It was April 2002 and I needed a road trip. I wanted to go up to Virginia to see Paul and Lee and I thought that this time I'd forgo my trip to the Air & Space Museum and visit Harpers Ferry instead. En route, I visited my friends Pat & Ginger and Joe. After a few days in North Carolina I'd seen Duke University in Durham and the beach community of Hampstead, on the intercoastal waterway. But poor planning seldom takes long to show up. I had my new Canon G2, but only a 64 MB compact flash card. Worse, I had neglected to bring the cable I needed to dump pictures to my laptop. That was certainly going to crimp my style! I ended up cutting back on the number and size of the pictures I took. So, the visiting - in NC, then later in VA - was fine but my picture taking was stuck on "max conserve".
My storage dilemma really hurt at Harpers Ferry. I ended up with a few uninspiring snapshots of the armory and the railway bridge but, having recently read my owner's manual, I decided I would try to stitch three pictures together and see if I can get a panoramic shot worth saving. This picture, taken on the south side of town (in WV), shows the view looking east, downriver. The confluence of the Potomac and the Shenandoah is in the center of the picture. The upper Potomac passes between the railway abutment and Maryland Heights on the left. The Shenandoah River flows up from Virginia on the right. I think the panorama turned out very well.

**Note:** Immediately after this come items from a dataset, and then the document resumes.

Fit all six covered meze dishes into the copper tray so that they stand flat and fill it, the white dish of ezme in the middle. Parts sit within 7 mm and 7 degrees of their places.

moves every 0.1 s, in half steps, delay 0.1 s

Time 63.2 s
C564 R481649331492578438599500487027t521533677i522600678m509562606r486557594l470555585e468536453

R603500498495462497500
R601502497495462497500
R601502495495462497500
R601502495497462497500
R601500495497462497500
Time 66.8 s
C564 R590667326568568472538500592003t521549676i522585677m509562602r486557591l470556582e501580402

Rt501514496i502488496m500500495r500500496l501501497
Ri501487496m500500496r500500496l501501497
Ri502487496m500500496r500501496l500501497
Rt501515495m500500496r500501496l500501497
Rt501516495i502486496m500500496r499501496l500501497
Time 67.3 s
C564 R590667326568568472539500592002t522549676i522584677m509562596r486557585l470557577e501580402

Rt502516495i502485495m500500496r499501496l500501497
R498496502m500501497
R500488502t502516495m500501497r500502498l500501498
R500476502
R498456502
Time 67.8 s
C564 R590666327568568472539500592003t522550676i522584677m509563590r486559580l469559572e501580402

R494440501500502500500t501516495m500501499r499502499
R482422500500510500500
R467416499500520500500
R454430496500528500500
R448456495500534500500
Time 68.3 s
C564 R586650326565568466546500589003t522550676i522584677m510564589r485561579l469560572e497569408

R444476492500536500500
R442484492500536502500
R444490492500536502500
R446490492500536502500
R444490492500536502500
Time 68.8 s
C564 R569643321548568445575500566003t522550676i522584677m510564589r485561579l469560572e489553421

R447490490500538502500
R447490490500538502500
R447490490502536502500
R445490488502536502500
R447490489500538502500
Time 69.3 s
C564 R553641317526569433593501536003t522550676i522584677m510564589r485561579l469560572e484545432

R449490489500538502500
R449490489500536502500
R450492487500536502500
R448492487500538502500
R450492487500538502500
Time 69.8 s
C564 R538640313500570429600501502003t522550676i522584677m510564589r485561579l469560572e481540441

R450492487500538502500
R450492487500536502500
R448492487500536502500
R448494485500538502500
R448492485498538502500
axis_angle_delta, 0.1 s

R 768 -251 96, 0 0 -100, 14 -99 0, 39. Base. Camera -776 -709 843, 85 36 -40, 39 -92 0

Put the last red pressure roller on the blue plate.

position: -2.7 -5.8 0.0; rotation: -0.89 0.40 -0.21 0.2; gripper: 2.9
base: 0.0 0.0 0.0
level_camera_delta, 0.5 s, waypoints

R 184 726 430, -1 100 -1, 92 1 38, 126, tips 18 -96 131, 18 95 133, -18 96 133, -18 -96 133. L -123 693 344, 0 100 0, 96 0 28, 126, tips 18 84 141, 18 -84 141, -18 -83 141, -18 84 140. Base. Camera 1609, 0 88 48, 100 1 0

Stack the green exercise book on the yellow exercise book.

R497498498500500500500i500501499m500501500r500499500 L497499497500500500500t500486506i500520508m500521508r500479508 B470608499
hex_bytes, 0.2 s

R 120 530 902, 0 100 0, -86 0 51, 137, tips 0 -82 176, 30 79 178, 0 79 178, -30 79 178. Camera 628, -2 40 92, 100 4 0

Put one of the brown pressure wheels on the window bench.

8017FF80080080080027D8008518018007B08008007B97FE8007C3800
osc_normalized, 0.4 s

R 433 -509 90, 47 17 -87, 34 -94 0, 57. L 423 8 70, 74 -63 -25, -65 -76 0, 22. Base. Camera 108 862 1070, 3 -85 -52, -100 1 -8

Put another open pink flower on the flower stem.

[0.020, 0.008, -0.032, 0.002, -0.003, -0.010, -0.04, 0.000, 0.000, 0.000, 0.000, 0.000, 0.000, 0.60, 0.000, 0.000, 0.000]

Maybe I'd have better luck up the road at Antietam. Another panorama, this view from the visitor's center takes in everything from the Cornfield on the left to the Sunken Road on the right. If I'd added one more frame to the left, I could've included the restored Dunker Church as well.
The real treasure of the Antietam battlefield is the Burnside Bridge. At perhaps no other site is it so easy to see exactly how things turned out and why. General Burnside's 12,000 Federal troops were repulsed in successive attempts to take the bridge by 450 Georgians on the bluffs overlooking the bridge, delaying the Union advance from nine o'clock in the morning till about one in the afternoon when they finally carried the bridge with the help of artillery. The view above is from the bluff held by the Confederates, looking down at the attackers; the view below is from the Union side, looking up at the defensive positions.
I actually considered going up to Gettysburg, but then thought better of it when I looked at my watch. Over the next couple of days I wandered around Fredericksburg, Chancellorsville, and the Wilderness but, in the end, once the troops have left the field it takes someone like Shelby Foote or Ken Burns to bring it back to life.
One other treat on this trip was meeting cousin Rachel. We first met online in the 90s, chasing family ghosts, and soon found my gggg grandmother, Sarah Hawkins West was the sister of Rachel's gg grandfather, Joseph Carter Hawkins, making Rachel and I fourth cousins, twice removed. Born in west Texas, she was living in the Shenandoah Valley at the time, which made it an easy choice to meet her in person on the way back to Georgia. The picture below shows our meeting at a sandwich shop alongside I-81.